Having held that the appellees had the right to terminate the lease, pursuant to the directive contained in the general appropriations act, the remaining obligations of the parties herein need to be determined. The provision of the lease specifying the manner in which it may be terminated states in part that:

* * * Lessee [State of New Mexico] shall have the right to terminate this lease upon sixty days notice in writing by Lessee to the Lessor, prior to the end of any state fiscal biennium, which termination date may not take effect sooner than the end of the first state fiscal biennium following the commencement of this lease.”

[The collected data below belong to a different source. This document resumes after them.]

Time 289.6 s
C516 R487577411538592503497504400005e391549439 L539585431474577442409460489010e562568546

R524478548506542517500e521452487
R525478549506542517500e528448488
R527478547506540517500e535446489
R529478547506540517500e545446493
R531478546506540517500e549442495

The lease provided that it shall commence on September 15, 1966. It is alleged that appellees vacated the leased premises on October 31, 1971. The trial court made no finding concerning this date, nor did the court make a finding concerning the 60-day-written notice, or of any other terms of the contract concerning the termination procedure, which it naturally would not do having concluded that the lease violated the public policy of the State and was, therefore, unenforceable.

Such determination involves questions of fact and since the present posture of this case is an appeal from an order granting summary judgment, those questions can only be answered by remanding the cause to the trial court to make findings on such matters.

This cause is reversed and remanded to the district court to hear evidence, if necessary, make appropriate findings, and proceed in a manner consistent with the view expressed herein.

It is so ordered.

McMANUS, C. J., and OMAN, J., concur.